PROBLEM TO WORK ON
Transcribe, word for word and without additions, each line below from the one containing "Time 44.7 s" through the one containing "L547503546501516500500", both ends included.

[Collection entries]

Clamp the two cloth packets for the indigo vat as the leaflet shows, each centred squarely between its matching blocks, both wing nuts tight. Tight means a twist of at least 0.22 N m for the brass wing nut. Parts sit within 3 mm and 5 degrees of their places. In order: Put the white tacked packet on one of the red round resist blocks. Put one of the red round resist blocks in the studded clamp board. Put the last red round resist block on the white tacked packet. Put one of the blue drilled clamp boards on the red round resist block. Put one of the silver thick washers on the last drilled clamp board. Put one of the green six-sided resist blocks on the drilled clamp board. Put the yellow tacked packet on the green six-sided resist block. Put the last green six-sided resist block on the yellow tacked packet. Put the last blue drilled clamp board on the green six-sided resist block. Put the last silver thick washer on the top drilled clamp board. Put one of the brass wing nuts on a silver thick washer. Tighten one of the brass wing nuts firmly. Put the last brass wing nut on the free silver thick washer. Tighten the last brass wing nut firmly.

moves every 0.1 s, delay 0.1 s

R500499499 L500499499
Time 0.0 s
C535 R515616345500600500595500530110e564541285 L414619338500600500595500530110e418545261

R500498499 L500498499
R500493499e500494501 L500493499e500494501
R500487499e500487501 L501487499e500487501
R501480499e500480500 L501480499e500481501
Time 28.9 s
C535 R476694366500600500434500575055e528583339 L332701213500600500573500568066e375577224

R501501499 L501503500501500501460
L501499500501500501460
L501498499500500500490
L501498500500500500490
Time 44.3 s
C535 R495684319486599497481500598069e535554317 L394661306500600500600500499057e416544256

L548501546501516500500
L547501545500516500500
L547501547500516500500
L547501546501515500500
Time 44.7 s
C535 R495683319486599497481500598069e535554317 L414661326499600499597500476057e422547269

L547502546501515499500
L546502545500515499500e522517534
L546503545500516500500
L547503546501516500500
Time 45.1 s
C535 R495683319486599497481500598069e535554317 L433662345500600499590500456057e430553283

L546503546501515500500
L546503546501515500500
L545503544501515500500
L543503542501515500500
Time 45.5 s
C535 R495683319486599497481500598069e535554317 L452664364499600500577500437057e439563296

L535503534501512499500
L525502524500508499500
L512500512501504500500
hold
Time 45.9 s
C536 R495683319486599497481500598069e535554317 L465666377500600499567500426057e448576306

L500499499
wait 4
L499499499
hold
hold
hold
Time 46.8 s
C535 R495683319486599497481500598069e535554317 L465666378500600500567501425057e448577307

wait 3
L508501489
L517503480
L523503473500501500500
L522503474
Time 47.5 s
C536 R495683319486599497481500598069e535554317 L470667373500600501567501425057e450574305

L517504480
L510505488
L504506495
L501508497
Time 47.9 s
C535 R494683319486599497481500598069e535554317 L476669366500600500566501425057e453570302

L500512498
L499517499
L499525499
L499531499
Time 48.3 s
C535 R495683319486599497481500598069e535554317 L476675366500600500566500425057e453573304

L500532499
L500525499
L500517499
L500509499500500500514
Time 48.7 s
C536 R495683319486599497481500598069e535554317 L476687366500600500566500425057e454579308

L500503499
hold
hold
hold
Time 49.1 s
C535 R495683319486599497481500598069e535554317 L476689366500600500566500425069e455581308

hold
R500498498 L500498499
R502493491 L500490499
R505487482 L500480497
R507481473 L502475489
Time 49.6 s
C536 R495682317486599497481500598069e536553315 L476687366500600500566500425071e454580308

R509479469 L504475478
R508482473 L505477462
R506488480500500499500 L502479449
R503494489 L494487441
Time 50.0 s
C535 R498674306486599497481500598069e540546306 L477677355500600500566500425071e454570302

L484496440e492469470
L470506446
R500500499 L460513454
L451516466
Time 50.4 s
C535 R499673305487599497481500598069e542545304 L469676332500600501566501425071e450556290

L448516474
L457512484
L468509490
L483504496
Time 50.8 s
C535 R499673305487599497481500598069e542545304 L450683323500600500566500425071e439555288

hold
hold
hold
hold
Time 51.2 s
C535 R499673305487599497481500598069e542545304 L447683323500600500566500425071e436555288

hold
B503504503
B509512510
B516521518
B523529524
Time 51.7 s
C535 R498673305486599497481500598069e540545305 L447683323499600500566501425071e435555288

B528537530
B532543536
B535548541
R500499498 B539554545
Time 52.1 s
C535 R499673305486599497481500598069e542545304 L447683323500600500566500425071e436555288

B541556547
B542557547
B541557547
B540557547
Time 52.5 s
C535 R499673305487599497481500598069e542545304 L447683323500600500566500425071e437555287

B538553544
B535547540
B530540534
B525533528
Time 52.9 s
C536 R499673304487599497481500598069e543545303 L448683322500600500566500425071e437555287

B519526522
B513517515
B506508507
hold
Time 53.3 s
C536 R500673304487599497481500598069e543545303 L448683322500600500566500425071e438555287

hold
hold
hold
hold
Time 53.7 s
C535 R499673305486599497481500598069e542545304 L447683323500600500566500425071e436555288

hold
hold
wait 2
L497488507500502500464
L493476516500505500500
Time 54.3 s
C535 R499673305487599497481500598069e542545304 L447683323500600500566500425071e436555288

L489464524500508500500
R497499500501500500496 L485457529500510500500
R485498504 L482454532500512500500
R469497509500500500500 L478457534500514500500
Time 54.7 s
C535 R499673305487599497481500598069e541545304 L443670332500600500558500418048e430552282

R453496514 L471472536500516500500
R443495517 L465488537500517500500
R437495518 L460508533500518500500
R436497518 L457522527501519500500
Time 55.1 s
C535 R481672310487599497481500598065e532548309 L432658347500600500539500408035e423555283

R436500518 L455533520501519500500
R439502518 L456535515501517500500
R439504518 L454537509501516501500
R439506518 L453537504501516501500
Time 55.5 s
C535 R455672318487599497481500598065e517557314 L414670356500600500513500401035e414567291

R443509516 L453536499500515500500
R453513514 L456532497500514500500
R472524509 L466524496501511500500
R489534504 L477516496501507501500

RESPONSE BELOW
Time 44.7 s
C535 R495683319486599497481500598069e535554317 L414661326499600499597500476057e422547269

L547502546501515499500
L546502545500515499500e522517534
L546503545500516500500
L547503546501516500500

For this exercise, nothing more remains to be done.